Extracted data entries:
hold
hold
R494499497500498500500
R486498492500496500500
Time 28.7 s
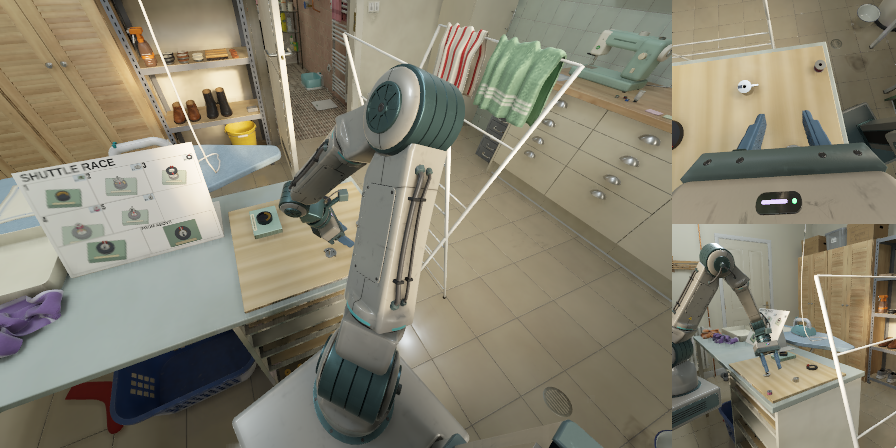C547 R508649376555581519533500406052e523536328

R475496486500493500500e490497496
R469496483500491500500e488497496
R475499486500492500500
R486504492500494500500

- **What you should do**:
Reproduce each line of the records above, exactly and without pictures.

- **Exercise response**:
hold
hold
R494499497500498500500
R486498492500496500500
Time 28.7 s
C547 R508649376555581519533500406052e523536328

R475496486500493500500e490497496
R469496483500491500500e488497496
R475499486500492500500
R486504492500494500500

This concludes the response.